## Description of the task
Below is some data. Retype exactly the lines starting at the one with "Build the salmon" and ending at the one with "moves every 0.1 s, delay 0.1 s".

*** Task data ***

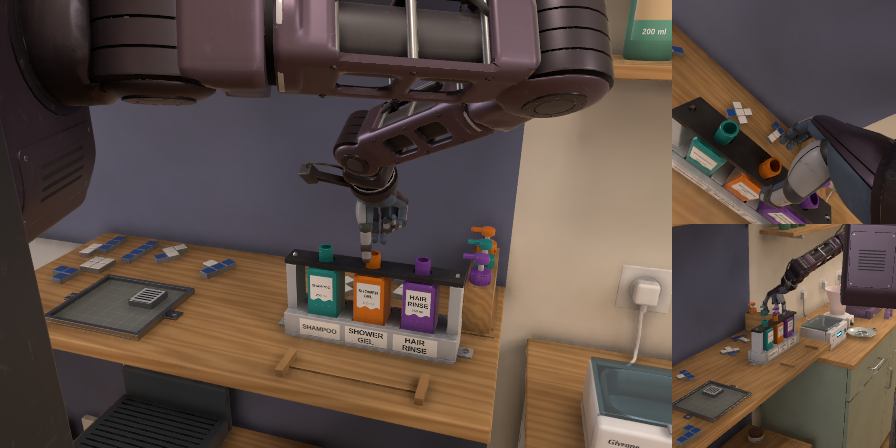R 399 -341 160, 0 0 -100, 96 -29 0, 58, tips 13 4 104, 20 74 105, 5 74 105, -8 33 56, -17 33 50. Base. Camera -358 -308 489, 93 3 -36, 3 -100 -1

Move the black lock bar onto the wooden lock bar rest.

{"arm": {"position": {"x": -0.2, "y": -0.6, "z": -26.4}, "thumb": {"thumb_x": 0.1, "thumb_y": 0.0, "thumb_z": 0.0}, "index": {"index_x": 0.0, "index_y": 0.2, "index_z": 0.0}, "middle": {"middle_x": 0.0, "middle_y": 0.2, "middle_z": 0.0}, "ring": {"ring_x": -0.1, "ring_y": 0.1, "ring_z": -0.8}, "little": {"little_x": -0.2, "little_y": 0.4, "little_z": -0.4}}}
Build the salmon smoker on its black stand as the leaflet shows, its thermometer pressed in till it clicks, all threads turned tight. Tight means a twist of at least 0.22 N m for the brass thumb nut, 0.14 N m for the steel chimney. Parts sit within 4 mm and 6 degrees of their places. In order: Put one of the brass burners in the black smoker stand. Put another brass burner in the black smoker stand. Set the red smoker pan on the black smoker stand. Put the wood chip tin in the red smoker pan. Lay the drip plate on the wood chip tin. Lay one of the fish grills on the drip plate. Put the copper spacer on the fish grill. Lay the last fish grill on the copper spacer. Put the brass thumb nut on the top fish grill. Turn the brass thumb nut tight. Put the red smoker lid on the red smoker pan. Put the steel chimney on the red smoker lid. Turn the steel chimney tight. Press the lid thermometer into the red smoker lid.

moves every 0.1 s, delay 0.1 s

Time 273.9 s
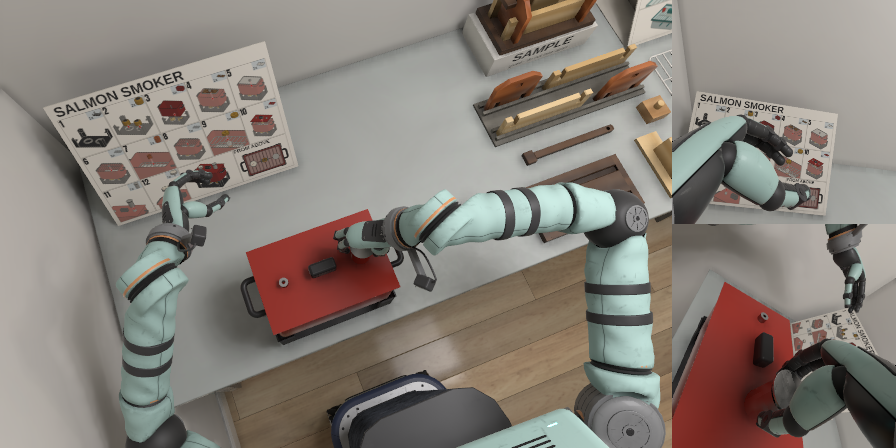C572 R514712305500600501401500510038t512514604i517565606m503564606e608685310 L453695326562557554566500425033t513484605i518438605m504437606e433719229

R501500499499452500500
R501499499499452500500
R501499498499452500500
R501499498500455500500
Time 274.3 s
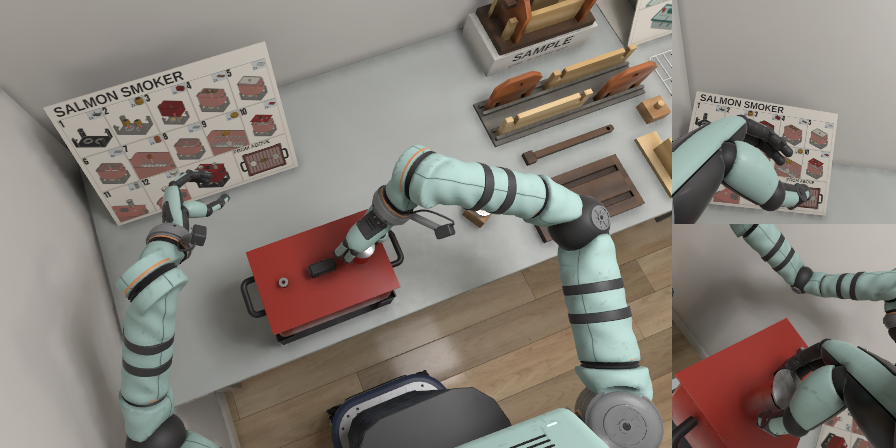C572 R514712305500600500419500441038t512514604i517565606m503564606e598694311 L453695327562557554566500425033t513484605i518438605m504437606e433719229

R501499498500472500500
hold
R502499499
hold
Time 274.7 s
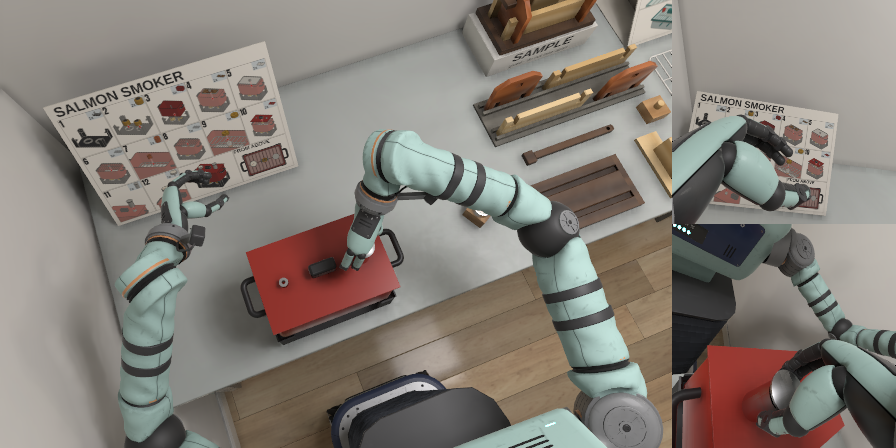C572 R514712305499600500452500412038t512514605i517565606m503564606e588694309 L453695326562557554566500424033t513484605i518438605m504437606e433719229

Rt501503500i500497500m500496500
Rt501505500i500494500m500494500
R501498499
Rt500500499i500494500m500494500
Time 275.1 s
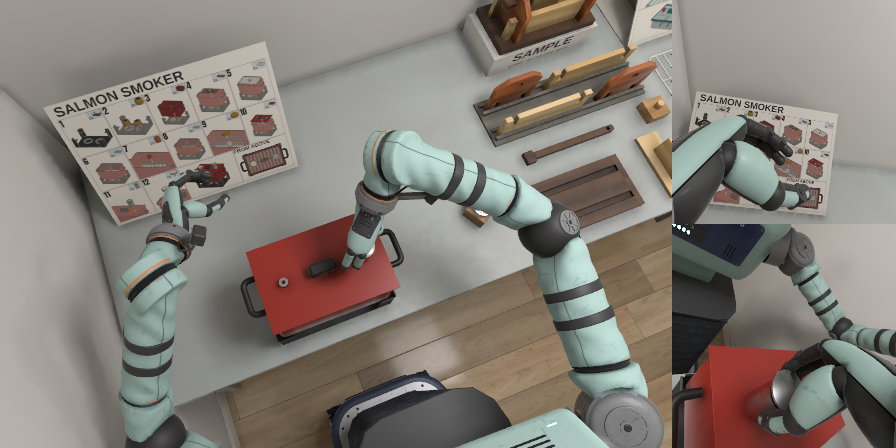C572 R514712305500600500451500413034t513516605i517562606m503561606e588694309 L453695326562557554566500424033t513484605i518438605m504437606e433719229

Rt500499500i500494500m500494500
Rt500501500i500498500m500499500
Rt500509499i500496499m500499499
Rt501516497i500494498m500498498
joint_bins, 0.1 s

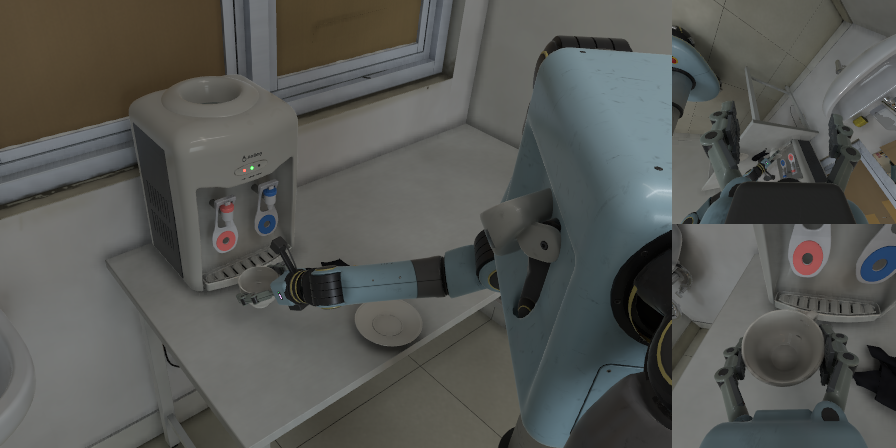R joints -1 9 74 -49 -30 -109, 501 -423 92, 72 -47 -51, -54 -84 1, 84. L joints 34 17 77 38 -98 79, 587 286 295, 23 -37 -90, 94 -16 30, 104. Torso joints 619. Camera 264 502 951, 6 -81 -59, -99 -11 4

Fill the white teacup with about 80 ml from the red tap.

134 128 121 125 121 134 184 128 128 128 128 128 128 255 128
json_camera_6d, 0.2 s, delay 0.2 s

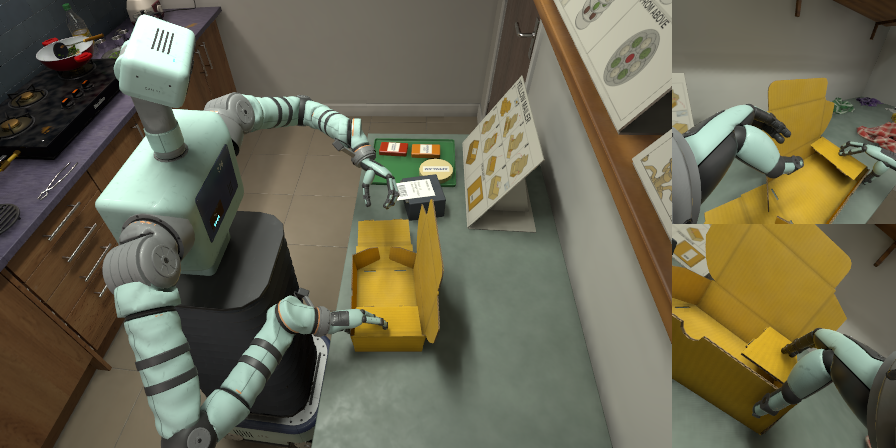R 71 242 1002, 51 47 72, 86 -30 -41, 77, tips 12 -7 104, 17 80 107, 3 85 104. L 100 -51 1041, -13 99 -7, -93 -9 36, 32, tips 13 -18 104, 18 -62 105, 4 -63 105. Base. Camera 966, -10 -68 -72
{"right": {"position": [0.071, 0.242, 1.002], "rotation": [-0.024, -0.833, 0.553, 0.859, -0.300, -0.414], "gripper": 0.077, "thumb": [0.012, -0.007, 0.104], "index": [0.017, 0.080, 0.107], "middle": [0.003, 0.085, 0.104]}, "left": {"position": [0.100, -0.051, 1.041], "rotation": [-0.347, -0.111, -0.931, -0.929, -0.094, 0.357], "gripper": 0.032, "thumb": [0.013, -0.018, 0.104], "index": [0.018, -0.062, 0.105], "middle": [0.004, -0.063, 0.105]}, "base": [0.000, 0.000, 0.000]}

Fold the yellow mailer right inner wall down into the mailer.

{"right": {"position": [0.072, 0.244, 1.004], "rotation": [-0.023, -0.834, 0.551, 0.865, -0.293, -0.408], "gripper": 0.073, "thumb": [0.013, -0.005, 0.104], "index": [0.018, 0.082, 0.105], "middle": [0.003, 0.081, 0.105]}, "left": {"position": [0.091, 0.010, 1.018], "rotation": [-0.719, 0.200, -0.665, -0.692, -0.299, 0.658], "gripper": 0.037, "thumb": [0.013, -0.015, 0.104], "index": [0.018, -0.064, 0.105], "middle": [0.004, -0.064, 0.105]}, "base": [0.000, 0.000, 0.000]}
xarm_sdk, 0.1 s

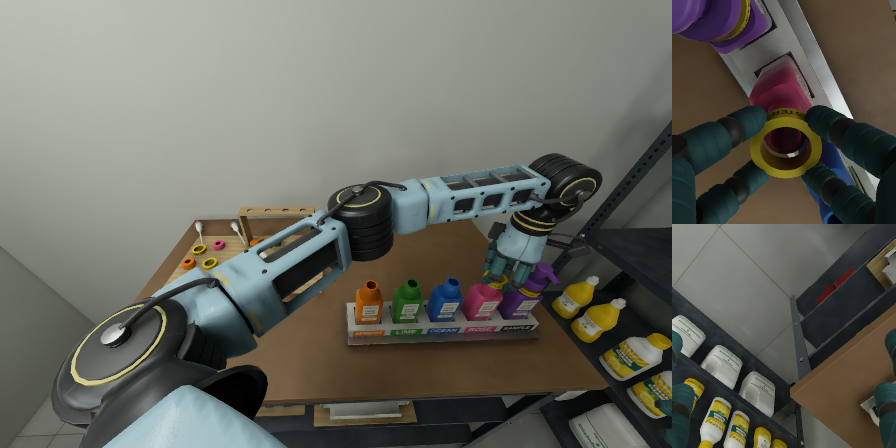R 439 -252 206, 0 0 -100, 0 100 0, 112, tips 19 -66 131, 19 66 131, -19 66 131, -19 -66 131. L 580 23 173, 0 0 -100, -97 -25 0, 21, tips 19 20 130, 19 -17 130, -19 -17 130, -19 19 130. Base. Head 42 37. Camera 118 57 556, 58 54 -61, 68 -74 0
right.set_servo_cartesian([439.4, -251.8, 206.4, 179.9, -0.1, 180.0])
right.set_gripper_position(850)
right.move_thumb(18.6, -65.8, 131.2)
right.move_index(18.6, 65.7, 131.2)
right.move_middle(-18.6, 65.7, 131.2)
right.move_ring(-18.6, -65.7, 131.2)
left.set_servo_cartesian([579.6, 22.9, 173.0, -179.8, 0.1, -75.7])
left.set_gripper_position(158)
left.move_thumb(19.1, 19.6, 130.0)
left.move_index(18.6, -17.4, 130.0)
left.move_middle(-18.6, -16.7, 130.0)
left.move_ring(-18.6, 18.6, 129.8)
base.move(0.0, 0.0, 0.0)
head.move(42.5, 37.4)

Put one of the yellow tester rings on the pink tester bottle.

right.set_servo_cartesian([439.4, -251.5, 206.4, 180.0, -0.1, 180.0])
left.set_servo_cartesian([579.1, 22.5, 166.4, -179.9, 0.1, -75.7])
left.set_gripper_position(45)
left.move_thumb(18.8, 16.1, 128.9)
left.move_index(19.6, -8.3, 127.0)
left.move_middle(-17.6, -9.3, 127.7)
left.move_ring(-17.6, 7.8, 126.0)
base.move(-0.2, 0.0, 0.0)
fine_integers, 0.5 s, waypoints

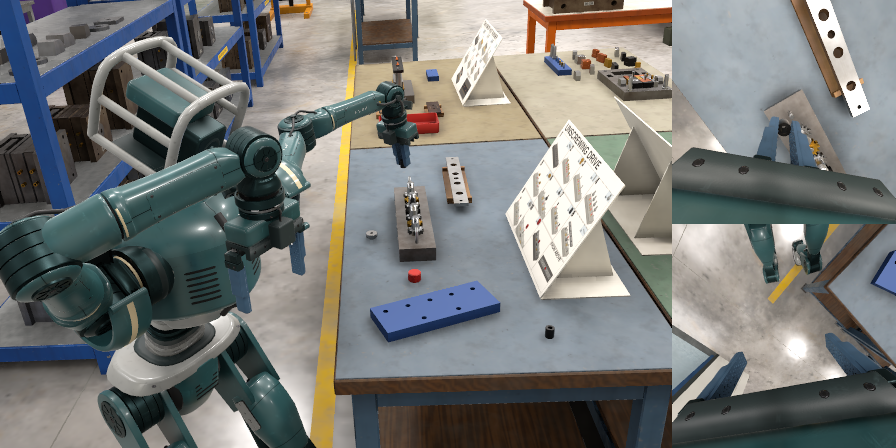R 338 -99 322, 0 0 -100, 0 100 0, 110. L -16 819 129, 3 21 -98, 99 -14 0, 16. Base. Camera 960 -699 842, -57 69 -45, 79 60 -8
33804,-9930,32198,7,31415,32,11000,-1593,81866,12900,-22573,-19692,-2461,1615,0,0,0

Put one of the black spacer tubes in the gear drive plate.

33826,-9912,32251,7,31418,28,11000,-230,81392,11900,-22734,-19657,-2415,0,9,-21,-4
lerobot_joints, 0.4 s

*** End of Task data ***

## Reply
Build the salmon smoker on its black stand as the leaflet shows, its thermometer pressed in till it clicks, all threads turned tight. Tight means a twist of at least 0.22 N m for the brass thumb nut, 0.14 N m for the steel chimney. Parts sit within 4 mm and 6 degrees of their places. In order: Put one of the brass burners in the black smoker stand. Put another brass burner in the black smoker stand. Set the red smoker pan on the black smoker stand. Put the wood chip tin in the red smoker pan. Lay the drip plate on the wood chip tin. Lay one of the fish grills on the drip plate. Put the copper spacer on the fish grill. Lay the last fish grill on the copper spacer. Put the brass thumb nut on the top fish grill. Turn the brass thumb nut tight. Put the red smoker lid on the red smoker pan. Put the steel chimney on the red smoker lid. Turn the steel chimney tight. Press the lid thermometer into the red smoker lid.

moves every 0.1 s, delay 0.1 s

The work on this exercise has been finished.